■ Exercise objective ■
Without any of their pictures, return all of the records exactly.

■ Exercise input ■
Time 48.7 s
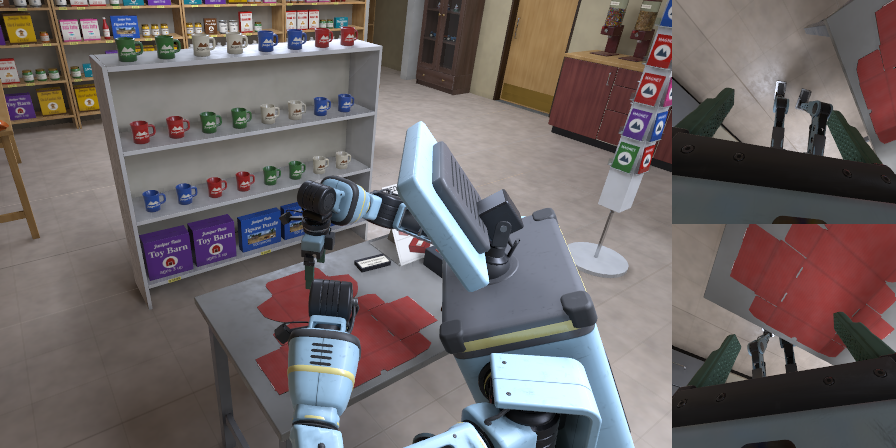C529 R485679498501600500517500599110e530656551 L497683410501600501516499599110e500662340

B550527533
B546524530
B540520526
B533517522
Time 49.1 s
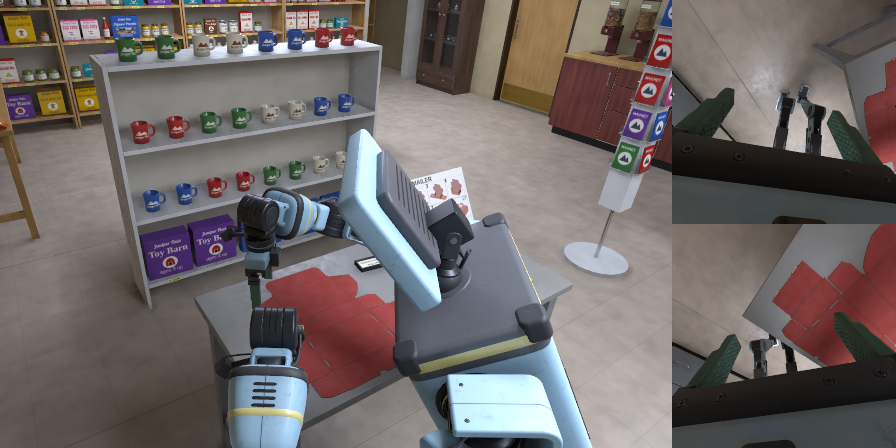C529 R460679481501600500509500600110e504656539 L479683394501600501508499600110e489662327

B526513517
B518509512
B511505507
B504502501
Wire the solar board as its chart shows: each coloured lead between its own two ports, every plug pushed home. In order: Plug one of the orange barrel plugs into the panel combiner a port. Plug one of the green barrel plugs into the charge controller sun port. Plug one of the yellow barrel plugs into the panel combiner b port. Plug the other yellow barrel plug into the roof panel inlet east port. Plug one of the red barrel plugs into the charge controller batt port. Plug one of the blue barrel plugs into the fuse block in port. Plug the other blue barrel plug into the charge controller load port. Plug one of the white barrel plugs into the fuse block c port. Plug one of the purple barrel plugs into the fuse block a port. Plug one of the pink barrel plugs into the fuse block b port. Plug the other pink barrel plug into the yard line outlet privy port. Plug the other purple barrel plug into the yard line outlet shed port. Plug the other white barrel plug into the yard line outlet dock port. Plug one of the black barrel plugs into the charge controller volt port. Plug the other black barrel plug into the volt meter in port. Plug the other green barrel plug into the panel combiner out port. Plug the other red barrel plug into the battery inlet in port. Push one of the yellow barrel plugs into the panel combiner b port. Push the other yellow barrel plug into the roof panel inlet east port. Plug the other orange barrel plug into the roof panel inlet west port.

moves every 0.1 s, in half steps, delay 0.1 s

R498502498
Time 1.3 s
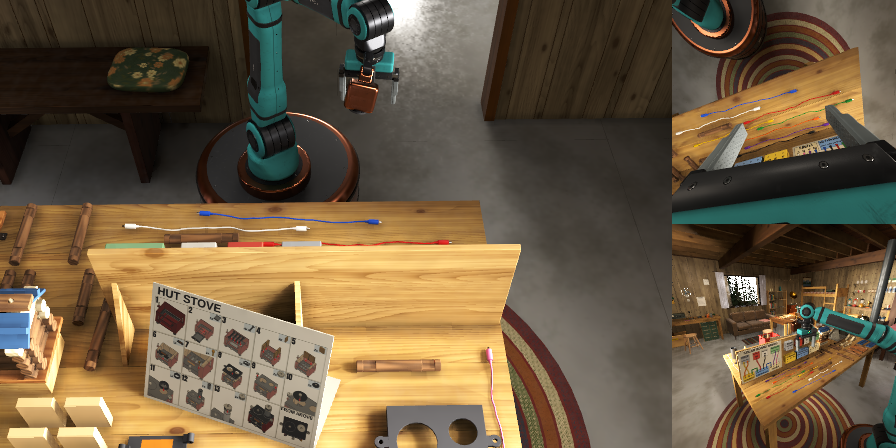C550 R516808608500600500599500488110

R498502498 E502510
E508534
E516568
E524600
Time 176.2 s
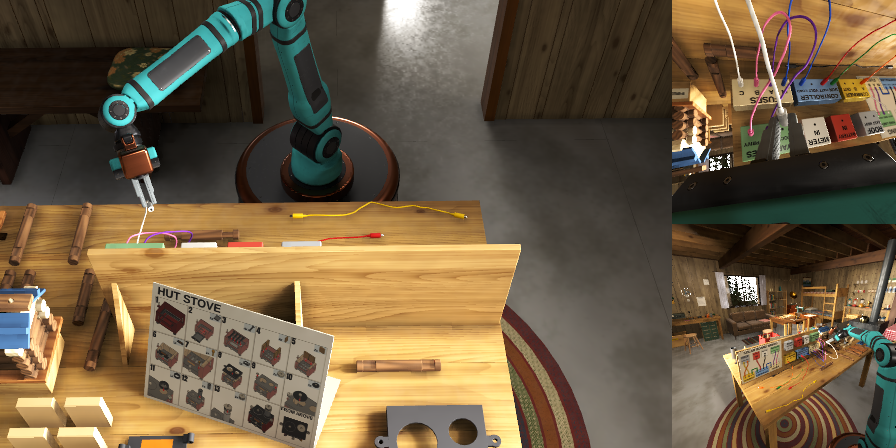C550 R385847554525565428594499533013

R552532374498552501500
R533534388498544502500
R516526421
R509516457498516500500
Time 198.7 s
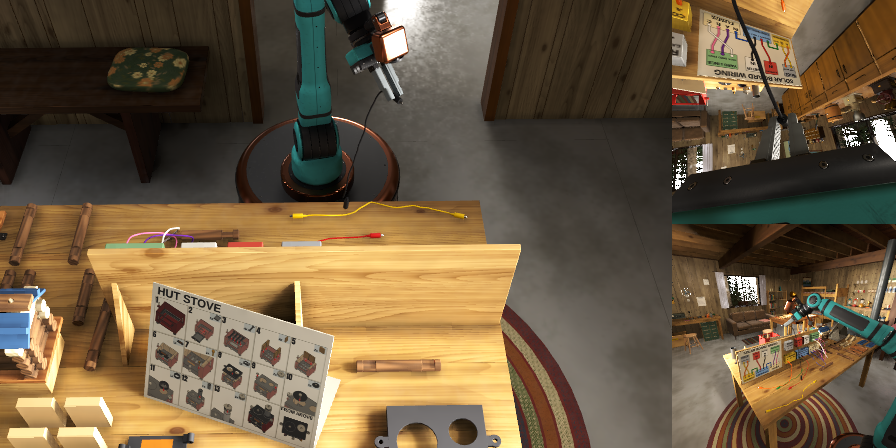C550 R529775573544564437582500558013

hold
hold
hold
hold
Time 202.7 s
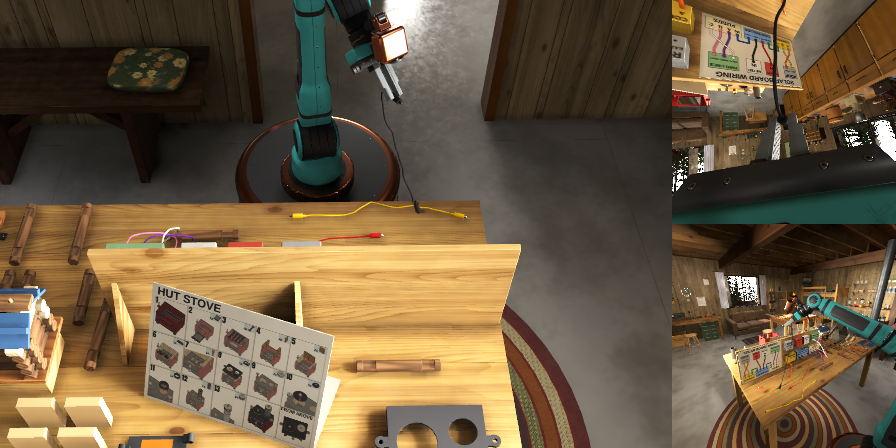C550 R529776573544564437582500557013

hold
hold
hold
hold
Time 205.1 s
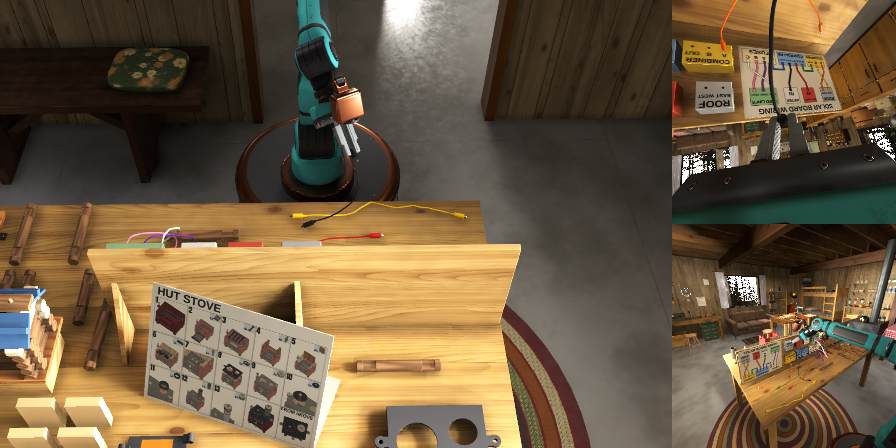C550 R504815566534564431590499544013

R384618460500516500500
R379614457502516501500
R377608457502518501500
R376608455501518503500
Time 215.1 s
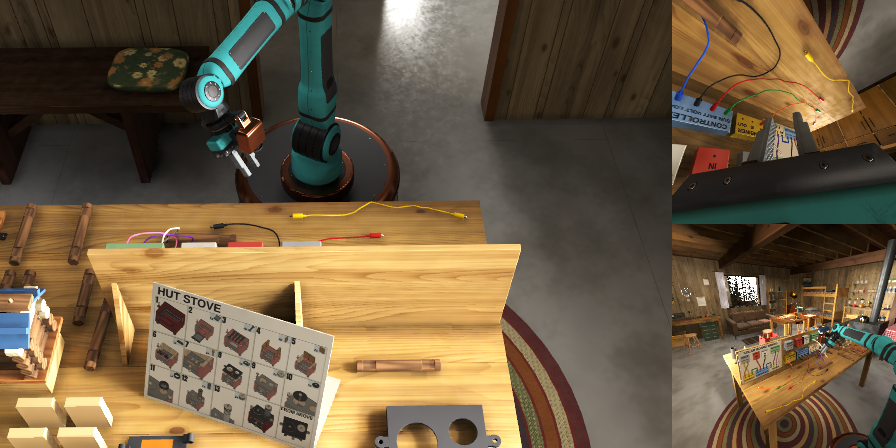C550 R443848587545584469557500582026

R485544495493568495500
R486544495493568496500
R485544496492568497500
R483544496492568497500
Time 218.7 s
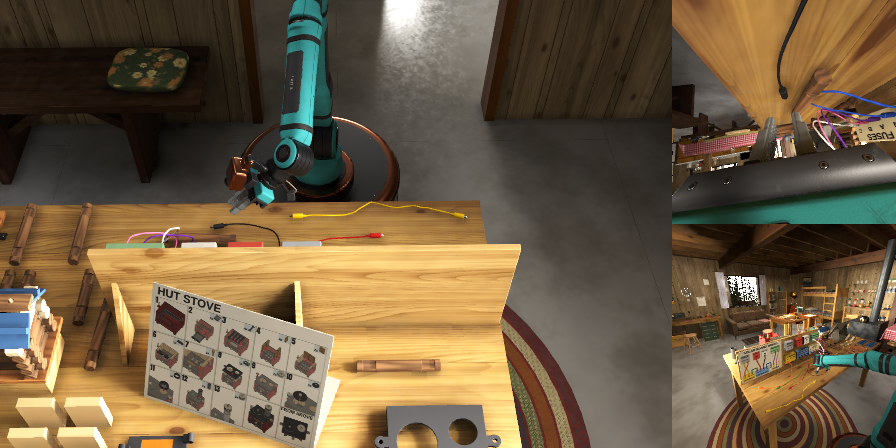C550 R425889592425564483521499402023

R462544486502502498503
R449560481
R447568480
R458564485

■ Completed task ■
Time 48.7 s
C529 R485679498501600500517500599110e530656551 L497683410501600501516499599110e500662340

B550527533
B546524530
B540520526
B533517522
Time 49.1 s
C529 R460679481501600500509500600110e504656539 L479683394501600501508499600110e489662327

B526513517
B518509512
B511505507
B504502501
Wire the solar board as its chart shows: each coloured lead between its own two ports, every plug pushed home. In order: Plug one of the orange barrel plugs into the panel combiner a port. Plug one of the green barrel plugs into the charge controller sun port. Plug one of the yellow barrel plugs into the panel combiner b port. Plug the other yellow barrel plug into the roof panel inlet east port. Plug one of the red barrel plugs into the charge controller batt port. Plug one of the blue barrel plugs into the fuse block in port. Plug the other blue barrel plug into the charge controller load port. Plug one of the white barrel plugs into the fuse block c port. Plug one of the purple barrel plugs into the fuse block a port. Plug one of the pink barrel plugs into the fuse block b port. Plug the other pink barrel plug into the yard line outlet privy port. Plug the other purple barrel plug into the yard line outlet shed port. Plug the other white barrel plug into the yard line outlet dock port. Plug one of the black barrel plugs into the charge controller volt port. Plug the other black barrel plug into the volt meter in port. Plug the other green barrel plug into the panel combiner out port. Plug the other red barrel plug into the battery inlet in port. Push one of the yellow barrel plugs into the panel combiner b port. Push the other yellow barrel plug into the roof panel inlet east port. Plug the other orange barrel plug into the roof panel inlet west port.

moves every 0.1 s, in half steps, delay 0.1 s

R498502498
Time 1.3 s
C550 R516808608500600500599500488110

R498502498 E502510
E508534
E516568
E524600
Time 176.2 s
C550 R385847554525565428594499533013

R552532374498552501500
R533534388498544502500
R516526421
R509516457498516500500
Time 198.7 s
C550 R529775573544564437582500558013

hold
hold
hold
hold
Time 202.7 s
C550 R529776573544564437582500557013

hold
hold
hold
hold
Time 205.1 s
C550 R504815566534564431590499544013

R384618460500516500500
R379614457502516501500
R377608457502518501500
R376608455501518503500
Time 215.1 s
C550 R443848587545584469557500582026

R485544495493568495500
R486544495493568496500
R485544496492568497500
R483544496492568497500
Time 218.7 s
C550 R425889592425564483521499402023

R462544486502502498503
R449560481
R447568480
R458564485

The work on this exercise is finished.